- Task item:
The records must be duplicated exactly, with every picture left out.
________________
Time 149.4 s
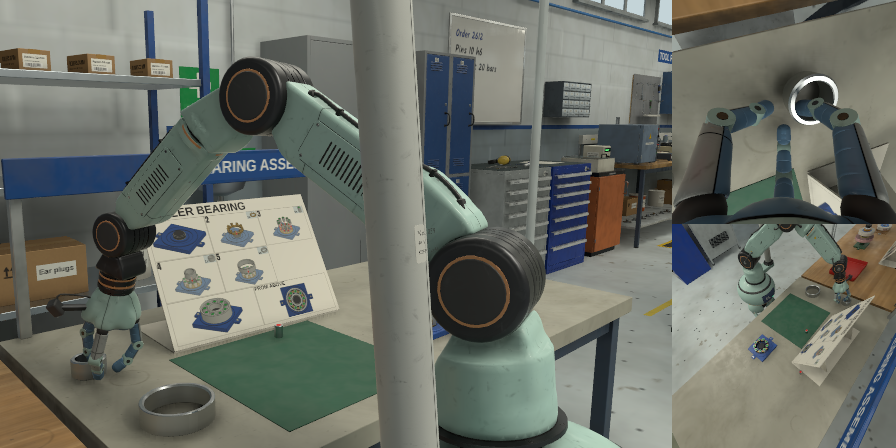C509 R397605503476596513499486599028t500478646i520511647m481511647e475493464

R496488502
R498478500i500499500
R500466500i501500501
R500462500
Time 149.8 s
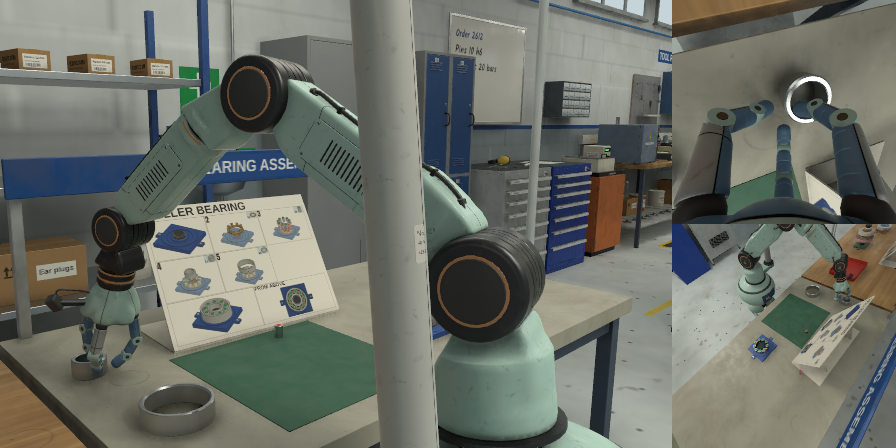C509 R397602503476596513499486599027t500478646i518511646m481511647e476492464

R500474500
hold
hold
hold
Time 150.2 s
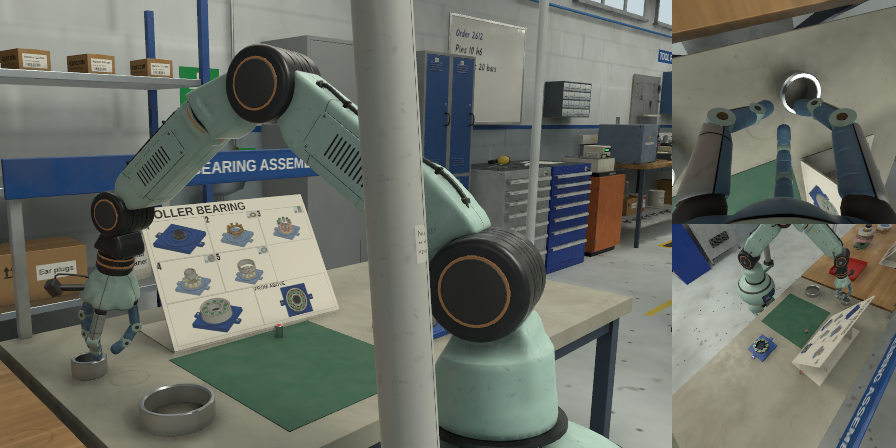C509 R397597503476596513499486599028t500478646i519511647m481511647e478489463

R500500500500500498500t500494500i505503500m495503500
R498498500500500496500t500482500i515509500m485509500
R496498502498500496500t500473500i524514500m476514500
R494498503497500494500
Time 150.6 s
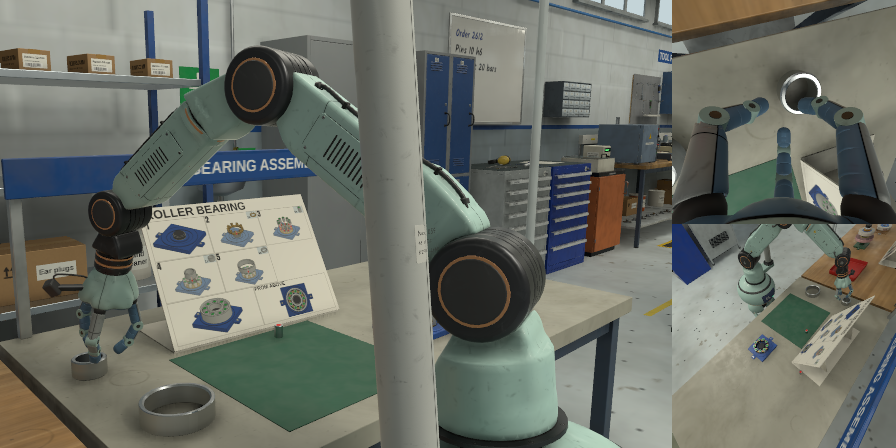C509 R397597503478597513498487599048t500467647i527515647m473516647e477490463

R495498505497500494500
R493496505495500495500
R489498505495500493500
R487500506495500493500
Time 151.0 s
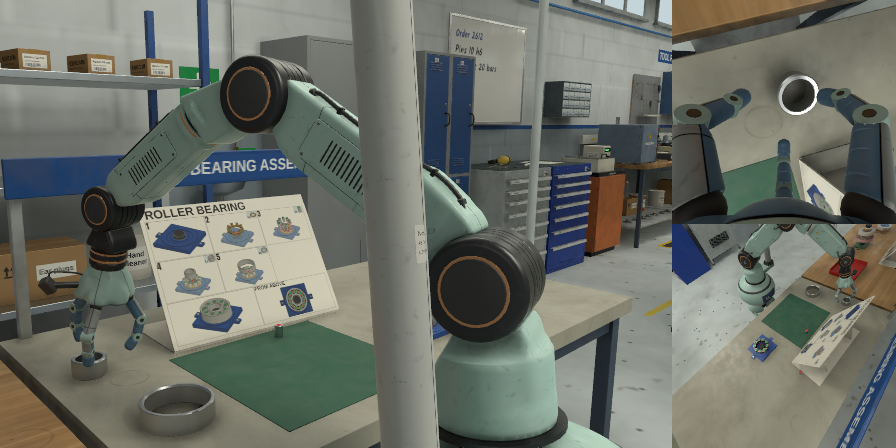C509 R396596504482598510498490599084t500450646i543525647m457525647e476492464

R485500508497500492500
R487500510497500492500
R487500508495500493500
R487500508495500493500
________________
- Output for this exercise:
Time 149.4 s
C509 R397605503476596513499486599028t500478646i520511647m481511647e475493464

R496488502
R498478500i500499500
R500466500i501500501
R500462500
Time 149.8 s
C509 R397602503476596513499486599027t500478646i518511646m481511647e476492464

R500474500
hold
hold
hold
Time 150.2 s
C509 R397597503476596513499486599028t500478646i519511647m481511647e478489463

R500500500500500498500t500494500i505503500m495503500
R498498500500500496500t500482500i515509500m485509500
R496498502498500496500t500473500i524514500m476514500
R494498503497500494500
Time 150.6 s
C509 R397597503478597513498487599048t500467647i527515647m473516647e477490463

R495498505497500494500
R493496505495500495500
R489498505495500493500
R487500506495500493500
Time 151.0 s
C509 R396596504482598510498490599084t500450646i543525647m457525647e476492464

R485500508497500492500
R487500510497500492500
R487500508495500493500
R487500508495500493500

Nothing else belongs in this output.